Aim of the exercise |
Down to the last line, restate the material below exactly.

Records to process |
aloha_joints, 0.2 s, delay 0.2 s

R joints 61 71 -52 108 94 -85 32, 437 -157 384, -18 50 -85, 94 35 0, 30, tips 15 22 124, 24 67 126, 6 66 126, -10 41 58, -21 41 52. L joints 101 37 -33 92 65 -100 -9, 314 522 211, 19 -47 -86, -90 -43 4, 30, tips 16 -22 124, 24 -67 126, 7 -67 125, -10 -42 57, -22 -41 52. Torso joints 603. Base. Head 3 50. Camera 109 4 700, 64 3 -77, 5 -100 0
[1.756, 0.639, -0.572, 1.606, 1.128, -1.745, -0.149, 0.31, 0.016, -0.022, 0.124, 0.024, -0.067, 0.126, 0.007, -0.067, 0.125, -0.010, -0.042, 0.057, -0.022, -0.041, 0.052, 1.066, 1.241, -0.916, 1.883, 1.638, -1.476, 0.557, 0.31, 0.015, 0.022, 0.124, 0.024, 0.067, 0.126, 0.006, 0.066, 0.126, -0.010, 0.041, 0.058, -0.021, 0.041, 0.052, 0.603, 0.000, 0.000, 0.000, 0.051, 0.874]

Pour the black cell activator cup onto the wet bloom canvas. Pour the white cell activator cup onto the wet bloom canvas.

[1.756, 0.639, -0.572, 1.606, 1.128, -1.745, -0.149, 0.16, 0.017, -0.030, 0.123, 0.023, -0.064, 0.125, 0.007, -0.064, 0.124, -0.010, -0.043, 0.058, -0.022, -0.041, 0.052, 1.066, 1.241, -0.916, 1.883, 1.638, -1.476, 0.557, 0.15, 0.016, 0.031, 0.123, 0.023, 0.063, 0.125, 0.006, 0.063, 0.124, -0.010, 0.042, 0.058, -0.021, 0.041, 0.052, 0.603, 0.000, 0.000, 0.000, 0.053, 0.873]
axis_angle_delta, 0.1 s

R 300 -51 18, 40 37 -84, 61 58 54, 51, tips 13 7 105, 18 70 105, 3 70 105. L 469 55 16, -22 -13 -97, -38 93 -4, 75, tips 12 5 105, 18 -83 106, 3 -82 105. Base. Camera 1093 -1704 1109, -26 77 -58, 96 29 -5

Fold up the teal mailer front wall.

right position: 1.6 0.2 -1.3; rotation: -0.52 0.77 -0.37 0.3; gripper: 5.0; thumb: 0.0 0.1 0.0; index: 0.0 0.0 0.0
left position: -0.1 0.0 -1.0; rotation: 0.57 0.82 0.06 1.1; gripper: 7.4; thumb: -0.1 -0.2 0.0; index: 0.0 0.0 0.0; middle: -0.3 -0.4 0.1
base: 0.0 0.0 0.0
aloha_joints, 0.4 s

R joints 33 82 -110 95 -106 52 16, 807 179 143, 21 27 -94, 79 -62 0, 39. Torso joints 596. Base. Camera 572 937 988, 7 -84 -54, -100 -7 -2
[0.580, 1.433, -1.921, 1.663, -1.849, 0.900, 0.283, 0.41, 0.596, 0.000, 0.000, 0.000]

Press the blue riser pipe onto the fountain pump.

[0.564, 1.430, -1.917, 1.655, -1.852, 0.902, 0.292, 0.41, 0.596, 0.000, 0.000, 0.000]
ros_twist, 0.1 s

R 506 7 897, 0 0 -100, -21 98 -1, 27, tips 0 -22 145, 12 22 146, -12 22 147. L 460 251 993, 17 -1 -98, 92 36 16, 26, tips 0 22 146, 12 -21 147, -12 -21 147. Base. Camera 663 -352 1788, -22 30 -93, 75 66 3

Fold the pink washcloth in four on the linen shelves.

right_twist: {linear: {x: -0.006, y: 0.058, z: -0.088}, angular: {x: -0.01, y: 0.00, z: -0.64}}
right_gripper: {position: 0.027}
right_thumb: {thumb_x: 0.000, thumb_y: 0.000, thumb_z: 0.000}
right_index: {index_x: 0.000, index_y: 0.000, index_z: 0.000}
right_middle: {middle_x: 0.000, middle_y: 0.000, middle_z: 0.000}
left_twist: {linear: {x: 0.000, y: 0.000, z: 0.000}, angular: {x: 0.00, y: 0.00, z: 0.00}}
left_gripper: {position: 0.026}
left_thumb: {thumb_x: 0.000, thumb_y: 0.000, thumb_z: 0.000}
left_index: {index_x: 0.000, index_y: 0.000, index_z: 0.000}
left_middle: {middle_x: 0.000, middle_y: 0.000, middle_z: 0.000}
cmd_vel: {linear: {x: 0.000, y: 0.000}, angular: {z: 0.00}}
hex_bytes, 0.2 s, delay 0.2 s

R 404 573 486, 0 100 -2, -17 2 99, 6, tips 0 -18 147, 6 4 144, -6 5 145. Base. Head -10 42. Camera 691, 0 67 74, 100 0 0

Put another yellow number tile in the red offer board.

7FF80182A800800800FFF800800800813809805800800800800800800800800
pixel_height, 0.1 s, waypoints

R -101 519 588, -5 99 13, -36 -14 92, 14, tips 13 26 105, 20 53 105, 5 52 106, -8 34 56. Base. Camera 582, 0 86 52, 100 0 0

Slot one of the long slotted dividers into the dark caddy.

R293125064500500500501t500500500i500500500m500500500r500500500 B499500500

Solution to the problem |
aloha_joints, 0.2 s, delay 0.2 s

R joints 61 71 -52 108 94 -85 32, 437 -157 384, -18 50 -85, 94 35 0, 30, tips 15 22 124, 24 67 126, 6 66 126, -10 41 58, -21 41 52. L joints 101 37 -33 92 65 -100 -9, 314 522 211, 19 -47 -86, -90 -43 4, 30, tips 16 -22 124, 24 -67 126, 7 -67 125, -10 -42 57, -22 -41 52. Torso joints 603. Base. Head 3 50. Camera 109 4 700, 64 3 -77, 5 -100 0
[1.756, 0.639, -0.572, 1.606, 1.128, -1.745, -0.149, 0.31, 0.016, -0.022, 0.124, 0.024, -0.067, 0.126, 0.007, -0.067, 0.125, -0.010, -0.042, 0.057, -0.022, -0.041, 0.052, 1.066, 1.241, -0.916, 1.883, 1.638, -1.476, 0.557, 0.31, 0.015, 0.022, 0.124, 0.024, 0.067, 0.126, 0.006, 0.066, 0.126, -0.010, 0.041, 0.058, -0.021, 0.041, 0.052, 0.603, 0.000, 0.000, 0.000, 0.051, 0.874]

Pour the black cell activator cup onto the wet bloom canvas. Pour the white cell activator cup onto the wet bloom canvas.

[1.756, 0.639, -0.572, 1.606, 1.128, -1.745, -0.149, 0.16, 0.017, -0.030, 0.123, 0.023, -0.064, 0.125, 0.007, -0.064, 0.124, -0.010, -0.043, 0.058, -0.022, -0.041, 0.052, 1.066, 1.241, -0.916, 1.883, 1.638, -1.476, 0.557, 0.15, 0.016, 0.031, 0.123, 0.023, 0.063, 0.125, 0.006, 0.063, 0.124, -0.010, 0.042, 0.058, -0.021, 0.041, 0.052, 0.603, 0.000, 0.000, 0.000, 0.053, 0.873]
axis_angle_delta, 0.1 s

R 300 -51 18, 40 37 -84, 61 58 54, 51, tips 13 7 105, 18 70 105, 3 70 105. L 469 55 16, -22 -13 -97, -38 93 -4, 75, tips 12 5 105, 18 -83 106, 3 -82 105. Base. Camera 1093 -1704 1109, -26 77 -58, 96 29 -5

Fold up the teal mailer front wall.

right position: 1.6 0.2 -1.3; rotation: -0.52 0.77 -0.37 0.3; gripper: 5.0; thumb: 0.0 0.1 0.0; index: 0.0 0.0 0.0
left position: -0.1 0.0 -1.0; rotation: 0.57 0.82 0.06 1.1; gripper: 7.4; thumb: -0.1 -0.2 0.0; index: 0.0 0.0 0.0; middle: -0.3 -0.4 0.1
base: 0.0 0.0 0.0
aloha_joints, 0.4 s

R joints 33 82 -110 95 -106 52 16, 807 179 143, 21 27 -94, 79 -62 0, 39. Torso joints 596. Base. Camera 572 937 988, 7 -84 -54, -100 -7 -2
[0.580, 1.433, -1.921, 1.663, -1.849, 0.900, 0.283, 0.41, 0.596, 0.000, 0.000, 0.000]

Press the blue riser pipe onto the fountain pump.

[0.564, 1.430, -1.917, 1.655, -1.852, 0.902, 0.292, 0.41, 0.596, 0.000, 0.000, 0.000]
ros_twist, 0.1 s

R 506 7 897, 0 0 -100, -21 98 -1, 27, tips 0 -22 145, 12 22 146, -12 22 147. L 460 251 993, 17 -1 -98, 92 36 16, 26, tips 0 22 146, 12 -21 147, -12 -21 147. Base. Camera 663 -352 1788, -22 30 -93, 75 66 3

Fold the pink washcloth in four on the linen shelves.

right_twist: {linear: {x: -0.006, y: 0.058, z: -0.088}, angular: {x: -0.01, y: 0.00, z: -0.64}}
right_gripper: {position: 0.027}
right_thumb: {thumb_x: 0.000, thumb_y: 0.000, thumb_z: 0.000}
right_index: {index_x: 0.000, index_y: 0.000, index_z: 0.000}
right_middle: {middle_x: 0.000, middle_y: 0.000, middle_z: 0.000}
left_twist: {linear: {x: 0.000, y: 0.000, z: 0.000}, angular: {x: 0.00, y: 0.00, z: 0.00}}
left_gripper: {position: 0.026}
left_thumb: {thumb_x: 0.000, thumb_y: 0.000, thumb_z: 0.000}
left_index: {index_x: 0.000, index_y: 0.000, index_z: 0.000}
left_middle: {middle_x: 0.000, middle_y: 0.000, middle_z: 0.000}
cmd_vel: {linear: {x: 0.000, y: 0.000}, angular: {z: 0.00}}
hex_bytes, 0.2 s, delay 0.2 s

R 404 573 486, 0 100 -2, -17 2 99, 6, tips 0 -18 147, 6 4 144, -6 5 145. Base. Head -10 42. Camera 691, 0 67 74, 100 0 0

Put another yellow number tile in the red offer board.

7FF80182A800800800FFF800800800813809805800800800800800800800800
pixel_height, 0.1 s, waypoints

R -101 519 588, -5 99 13, -36 -14 92, 14, tips 13 26 105, 20 53 105, 5 52 106, -8 34 56. Base. Camera 582, 0 86 52, 100 0 0

Slot one of the long slotted dividers into the dark caddy.

R293125064500500500501t500500500i500500500m500500500r500500500 B499500500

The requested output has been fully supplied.